Algunos gobiernos están promoviendo el cultivo de cáñamo como una opción sostenible y legal para los agricultores. Desde 2021, Marruecos ha establecido una ley que regula el uso médico e industrial del cannabis, con el objetivo de apoyar a los agricultores y frenar el mercado negro. En Afganistán, a pesar de la inestabilidad, también se presentan progresos en esta área. Aunque el CBD no reemplaza culturalmente al hachís, se presenta como una alternativa legal y menos problemática, y su creciente aceptación en Europa ha fomentado la diversificación de cultivos, incluso entre los cultivadores tradicionales de hachís.
Noticias y sociedad actual
En el ámbito de las noticias y la sociedad, se está produciendo un cambio significativo. Los medios de comunicación han desempeñado un papel crucial en la forma en que la sociedad ve tanto el hachís como el CBD. Anteriormente, las informaciones se enfocaban casi exclusivamente en incautaciones masivas y los peligros del narcotráfico. Sin embargo, en la actualidad, se publican reportajes que muestran cómo la transición hacia el cáñamo está beneficiando a comunidades rurales y las dificultades que enfrentan los productores para integrarse en mercados regulados.
En España, el tema de la legalización del cannabis, que incluye el hachís, ha cobrado protagonismo en la discusión política y social.

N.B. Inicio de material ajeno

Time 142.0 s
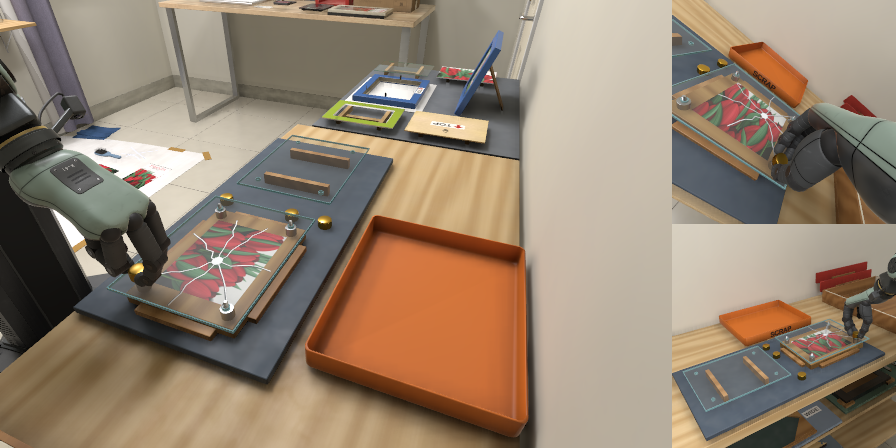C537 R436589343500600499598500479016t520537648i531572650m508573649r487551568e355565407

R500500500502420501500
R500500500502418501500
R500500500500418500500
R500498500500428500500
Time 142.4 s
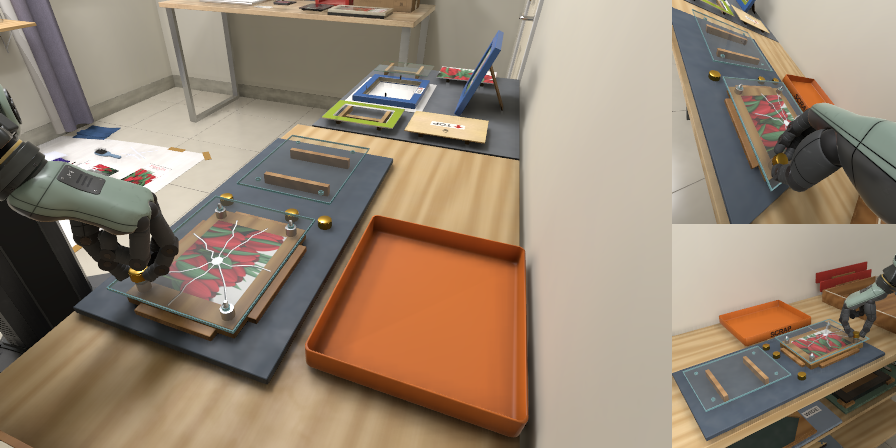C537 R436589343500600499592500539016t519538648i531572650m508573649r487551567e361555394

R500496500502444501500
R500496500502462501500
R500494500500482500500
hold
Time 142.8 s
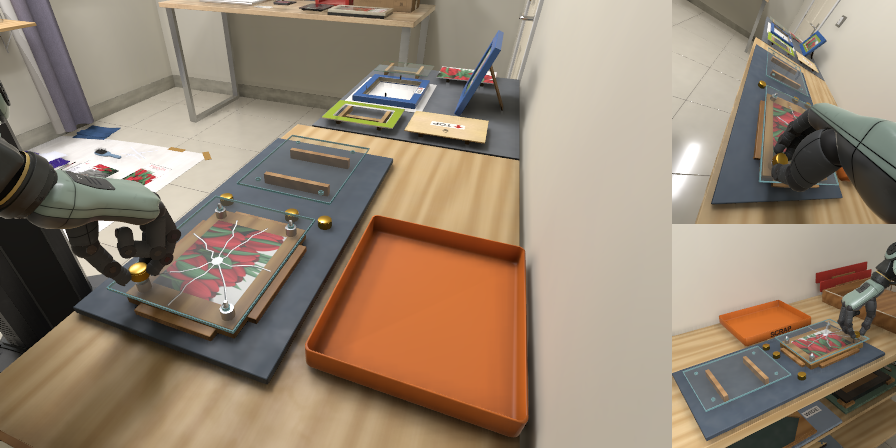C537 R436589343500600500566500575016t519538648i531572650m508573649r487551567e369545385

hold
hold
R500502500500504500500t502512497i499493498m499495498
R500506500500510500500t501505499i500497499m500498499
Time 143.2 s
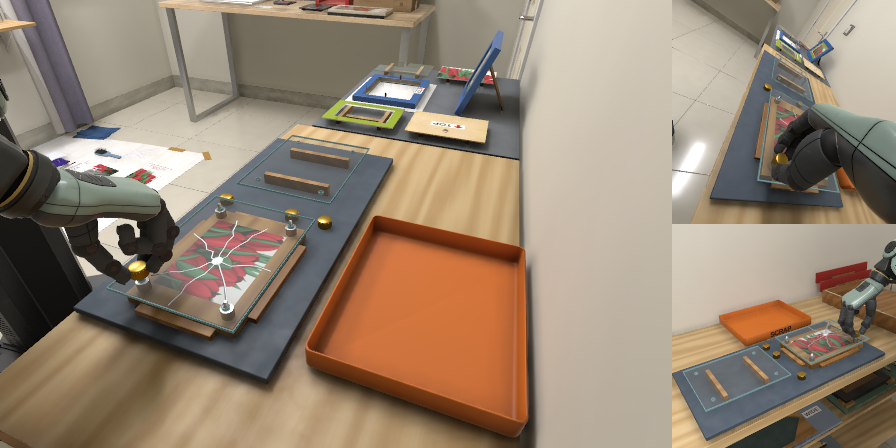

A pesar de que el hachís continúa vinculado al mercado ilegal, los productos legales como el CBD han cambiado la forma en que se aborda el asunto, permitiendo una conversación más matizada sobre el rol del cannabis en la sociedad. En la esfera social, los jóvenes tienden a adoptar una visión menos prejuiciosa sobre el cannabis, mientras que las generaciones mayores mantienen ciertas reservas, especialmente en lo que respecta al hachís tradicional. Dentro de esta tensión generacional, el CBD se posiciona como un término medio, menos cargado de estigmas y más fácilmente incorporable en el día a día.

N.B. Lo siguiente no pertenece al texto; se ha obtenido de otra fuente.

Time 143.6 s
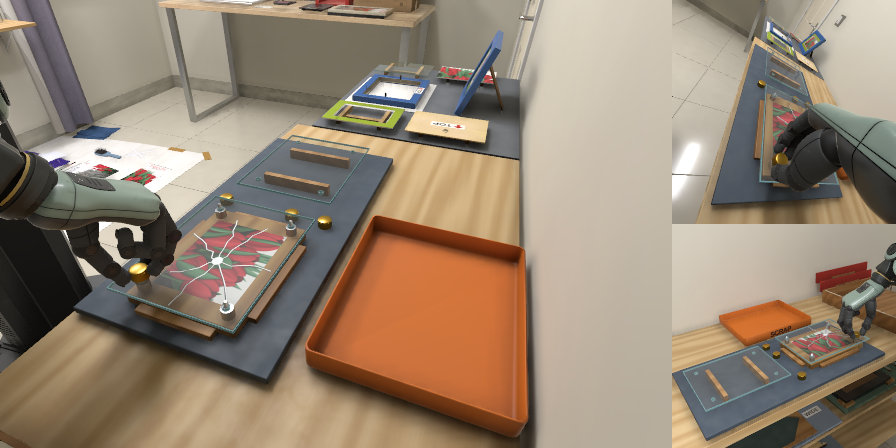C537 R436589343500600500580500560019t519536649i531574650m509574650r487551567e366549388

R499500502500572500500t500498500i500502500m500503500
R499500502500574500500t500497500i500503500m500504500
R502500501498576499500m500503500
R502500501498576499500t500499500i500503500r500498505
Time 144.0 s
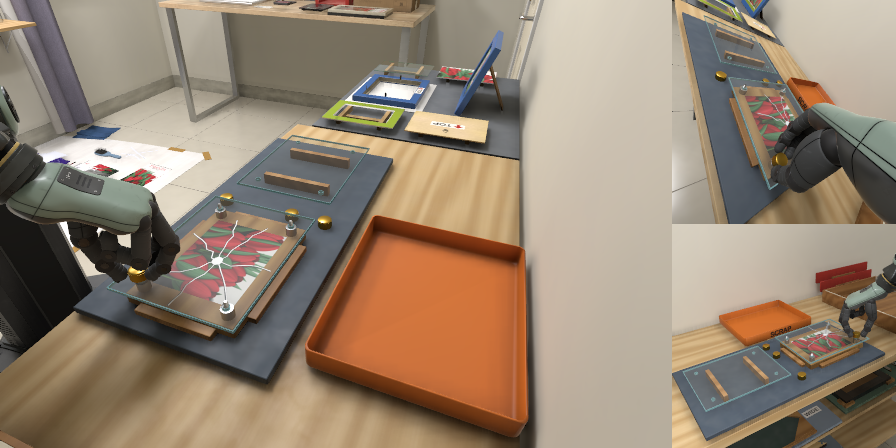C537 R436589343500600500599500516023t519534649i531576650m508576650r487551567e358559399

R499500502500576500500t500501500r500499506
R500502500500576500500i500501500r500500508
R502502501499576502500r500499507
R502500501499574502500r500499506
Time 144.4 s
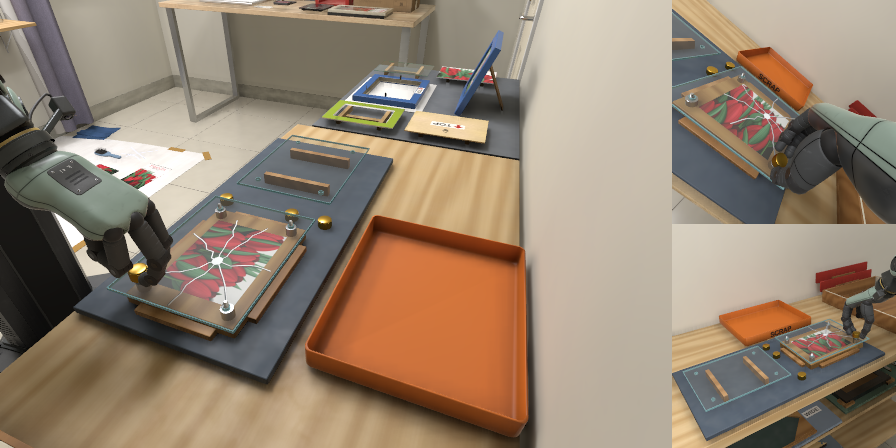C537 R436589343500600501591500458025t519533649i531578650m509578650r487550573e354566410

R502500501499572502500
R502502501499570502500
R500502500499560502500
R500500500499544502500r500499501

Sin duda, la indagación sobre el proceso de elaboración del hachís pone de manifiesto tanto sus raíces culturales como su evolución en la actualidad. A pesar de que el hachís continúa siendo un elemento esencial en numerosas economías locales, el CBD se presenta como una alternativa legal, aceptada y sostenible que transforma las oportunidades para productores y consumidores.

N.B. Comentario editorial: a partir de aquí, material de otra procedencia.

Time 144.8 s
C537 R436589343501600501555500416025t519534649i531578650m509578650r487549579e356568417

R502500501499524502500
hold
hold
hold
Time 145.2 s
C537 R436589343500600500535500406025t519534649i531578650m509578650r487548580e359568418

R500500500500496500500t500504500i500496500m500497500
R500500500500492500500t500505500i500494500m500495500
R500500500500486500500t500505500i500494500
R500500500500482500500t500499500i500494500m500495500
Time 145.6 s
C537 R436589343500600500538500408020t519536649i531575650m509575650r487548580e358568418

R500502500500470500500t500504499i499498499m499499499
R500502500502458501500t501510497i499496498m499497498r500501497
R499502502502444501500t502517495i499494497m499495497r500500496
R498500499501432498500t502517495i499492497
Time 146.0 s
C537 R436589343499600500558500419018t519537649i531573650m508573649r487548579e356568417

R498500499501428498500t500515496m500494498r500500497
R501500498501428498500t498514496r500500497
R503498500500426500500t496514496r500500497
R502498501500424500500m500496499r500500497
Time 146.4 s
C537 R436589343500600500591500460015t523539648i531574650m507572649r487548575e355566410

Las políticas públicas y la sociedad en general están adoptando una perspectiva más matizada respecto al cannabis, reconociendo su historia y diversidad. Discutir sobre hachís o CBD en la actualidad implica abordar temas de derechos, cultura y desarrollo, en un diálogo global en el que marcas legales como Justbob han jugado un papel clave en la normalización y el acceso a estos productos dentro del marco legal.